Note that this is one single statement! Despite its gargantuan size, it executes very fast; most instances fail on the very first evaluation and the short-circuit operator drops the program flow to the end of the statement. Note also that I use two dictionary matrices, Follows1 and Follows2. These permit me to use indirect objects as well as direct objects. For example, if I want to build the sentence "I give Joe the ball", the indirect object "ball" follows the verb "give", not "Joe". It is a permissible consequent to the verb, but not to "Joe".

Not shown here are a number of other calculations that determine intermediate boolean values such as Nighttime, DayTime, DealAble, and NotAlone. The reader can imagine that they are simple evaluations of various state variables.
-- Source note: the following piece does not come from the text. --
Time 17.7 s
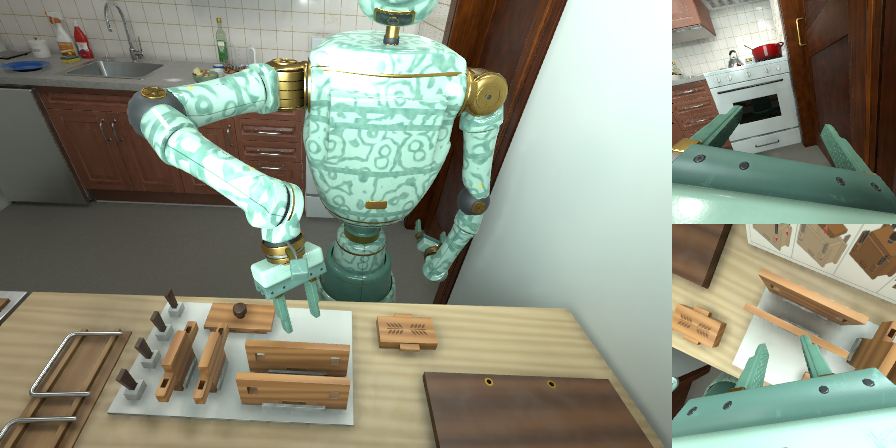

Disclaimer: Icons Versus Words
Siboot used an artificial language that was represented with icons rather than text. This has led to some confusion on the part of those evaluating the inverse parser. Some people look at Siboot and see an icon-based interface. I think that the use of icons was a secondary consideration; the primary user interface innovation lay in the inverse parser, not the use of icons. There is no reason why an inverse parser must use icons. It can use either plain text or icons.

This brings us to the old text-versus-graphics hoo-hah. Most people now believe that text is dead as a medium of expression in computer games. I suggest that the death of text has been greatly exaggerated. After all, even games like
Wing Commander and Monkey Island used plenty of text. It is ironic, though, that most of the interaction in both games was spatial, and the designers couldn’t come up with an effective way to interact with the game through the use of text. That is, the text was used in a low-interactive fashion.
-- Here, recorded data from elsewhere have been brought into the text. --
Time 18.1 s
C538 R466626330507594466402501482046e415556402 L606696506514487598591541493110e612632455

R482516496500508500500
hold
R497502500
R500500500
This is understandable. After all, the state of the art in text interaction is stinko. We have highly developed the state of the art in spatial interaction; we now have fully interactive 3D graphics technology. But we have ignored text interaction and then use the poor state of text interaction to dismiss the use of text. Talk about circular reasoning!

If we want to reach a larger portion of the population, we need to offer a more varied set of challenges than just spatial reasoning. The use of inverse parsers makes possible somewhat more variety.

Conclusions
Inverse parsers are a useful alternative to direct parsers and menuing systems. I don’t consider them to be the next great wave of interface design: they’re just not that great. Nevertheless, they offer some improvements over the older systems. My experience with Siboot was that the inverse parser used there was so good that it attracted little comment. That is, after all, the acid test of a truly clean user interface: nobody notices it.